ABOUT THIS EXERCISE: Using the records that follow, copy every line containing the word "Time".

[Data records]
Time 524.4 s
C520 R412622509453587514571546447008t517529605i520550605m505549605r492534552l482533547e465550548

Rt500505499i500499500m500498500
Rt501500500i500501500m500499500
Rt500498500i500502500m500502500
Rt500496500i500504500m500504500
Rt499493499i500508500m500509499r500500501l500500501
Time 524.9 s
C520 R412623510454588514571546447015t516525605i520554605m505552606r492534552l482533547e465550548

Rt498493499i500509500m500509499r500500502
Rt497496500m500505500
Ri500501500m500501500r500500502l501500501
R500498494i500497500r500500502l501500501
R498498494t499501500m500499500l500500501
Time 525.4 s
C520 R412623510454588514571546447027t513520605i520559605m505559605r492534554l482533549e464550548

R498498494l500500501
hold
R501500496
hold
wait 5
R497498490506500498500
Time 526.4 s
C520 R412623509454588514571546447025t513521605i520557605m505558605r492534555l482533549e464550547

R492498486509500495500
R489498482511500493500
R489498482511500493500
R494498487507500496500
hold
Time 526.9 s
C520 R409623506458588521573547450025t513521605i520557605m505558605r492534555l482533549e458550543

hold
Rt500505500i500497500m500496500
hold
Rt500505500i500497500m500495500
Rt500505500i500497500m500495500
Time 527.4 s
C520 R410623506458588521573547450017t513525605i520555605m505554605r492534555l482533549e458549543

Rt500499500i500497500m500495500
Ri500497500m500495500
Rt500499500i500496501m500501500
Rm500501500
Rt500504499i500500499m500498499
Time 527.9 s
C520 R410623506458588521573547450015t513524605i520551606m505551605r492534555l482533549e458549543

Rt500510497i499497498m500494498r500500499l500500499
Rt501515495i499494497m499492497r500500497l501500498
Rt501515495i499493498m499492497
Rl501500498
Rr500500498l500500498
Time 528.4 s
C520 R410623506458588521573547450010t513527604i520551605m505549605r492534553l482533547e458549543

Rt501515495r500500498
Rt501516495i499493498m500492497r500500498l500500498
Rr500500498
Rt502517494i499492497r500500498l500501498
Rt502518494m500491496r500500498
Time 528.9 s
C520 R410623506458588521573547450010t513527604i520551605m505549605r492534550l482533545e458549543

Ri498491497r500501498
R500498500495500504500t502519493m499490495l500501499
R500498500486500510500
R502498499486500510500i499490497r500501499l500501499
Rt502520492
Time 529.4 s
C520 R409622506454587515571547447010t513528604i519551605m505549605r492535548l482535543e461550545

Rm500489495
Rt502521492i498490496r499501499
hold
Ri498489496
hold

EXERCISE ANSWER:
Time 524.4 s
Time 524.9 s
Time 525.4 s
Time 526.4 s
Time 526.9 s
Time 527.4 s
Time 527.9 s
Time 528.4 s
Time 528.9 s
Time 529.4 s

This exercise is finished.